Goldman Sachs, Morgan Stanley, Citigroup, and Barclays are names that have been associated with speculation that investment banks are starting to take the cryptocurrency space more seriously. However, the ballyhooed involvement of these multinational firms gave digital currencies like Bitcoin a temporary boost, but nothing tangible has yet to emerge from their purported ventures.

Whatever the reason, whether it’s the continuous slide from Bitcoin’s rise to prominence a year ago when it hit $20,000 or their Wall Street peers scoffing at the notion of acknowledging digital currencies as an asset class, investment banks have been slow to move forward with their respective forays into cryptocurrencies. Digital currency speculators may have fallen for a classic case of Robert Shiller-made, Alan Greenspan-popluarized irrational exuberance.

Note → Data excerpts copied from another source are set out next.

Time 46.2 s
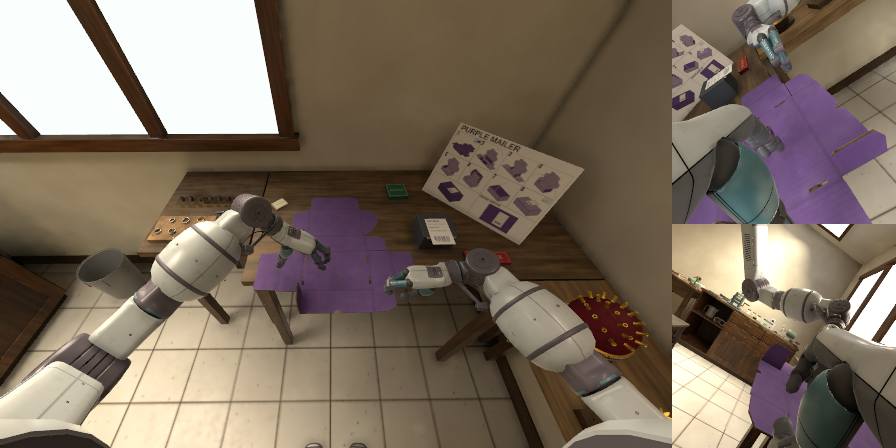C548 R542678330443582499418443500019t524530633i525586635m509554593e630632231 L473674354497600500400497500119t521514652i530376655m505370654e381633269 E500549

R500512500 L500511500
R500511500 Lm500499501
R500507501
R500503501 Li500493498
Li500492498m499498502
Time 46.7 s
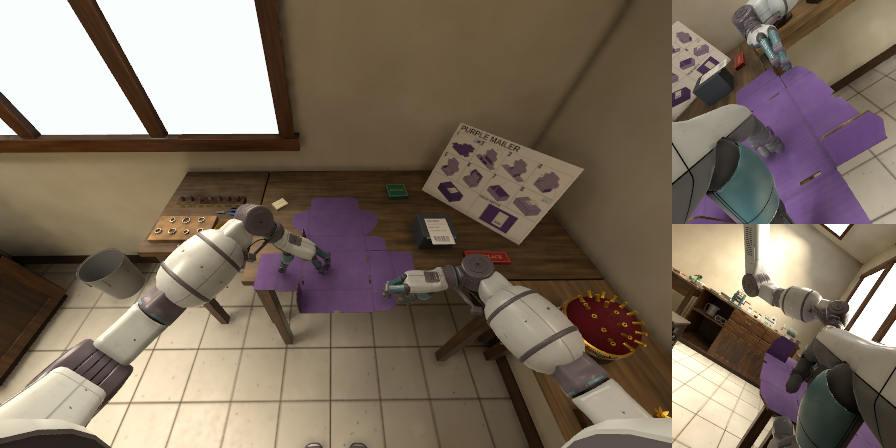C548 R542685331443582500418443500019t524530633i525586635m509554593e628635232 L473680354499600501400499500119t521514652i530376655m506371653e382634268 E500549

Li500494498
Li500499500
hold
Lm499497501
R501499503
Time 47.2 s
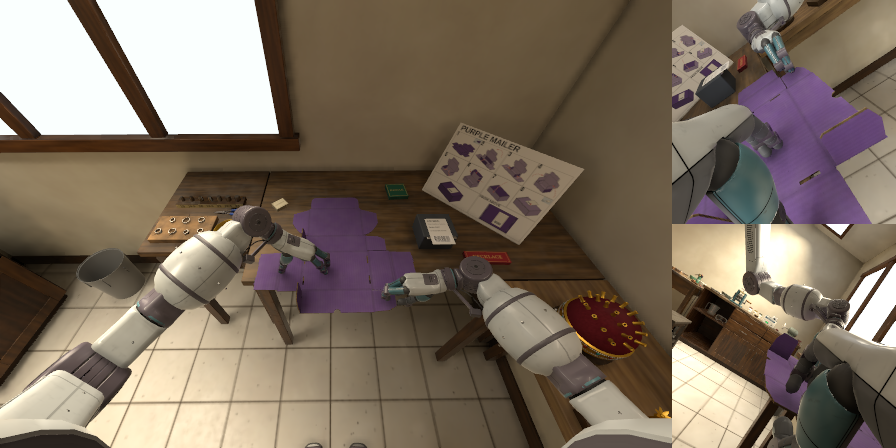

“The market had unrealistic expectations that Goldman or any of its peers could suddenly start a Bitcoin trading business,” said Daniel H. Gallancy, chief executive officer of New York-based SolidX Partners. “That was top-of-the-market-hype thinking.”

All Talk and No Walk?

Goldman Sachs was purportedly in the works of setting up a trading desk that would focus on cryptocurrencies, but that has yet to come into fruition. Morgan Stanley was supposedly working on offering swaps tracking Bitcoin futures, but has yet to trade a contract–the same can be said for Citigroup who had similar plans.

Meanwhile, in the UK, Barclays Plc was reportedly investigating the possibility of a cryptocurrency trading desk, going as far as hiring former oil traders to explore the idea further. However, nothing tangible has developed as of yet.

Despite the lack of movement, with Bitcoin recently falling under $4,000, some think institutional firms are done with the wait-and-see approach.

“The more important story is all the infrastructure that’s being built now to enable institutional trading,” according to Ben Sebley, who is the head of brokerage at crypto boutique NKB Group.

All is Not Lost for Crypto

Encouraging signs include Fidelity getting into the digital currencies game as the 72-year-old investment firm with more than $7.2 trillion in client assets announced in October that it’s launching Fidelity Digital Asset Services, LLC, which will offer enterprise-quality custody and trade execution services for cryptocurrencies to sophisticated institutional investors such as hedge funds, family offices and market intermediaries. While the new company won’t cater to retail investors, it’s still a big step forward for digital currencies as Bitcoin and other cryptocurrencies are struggling to gain wider public adoption.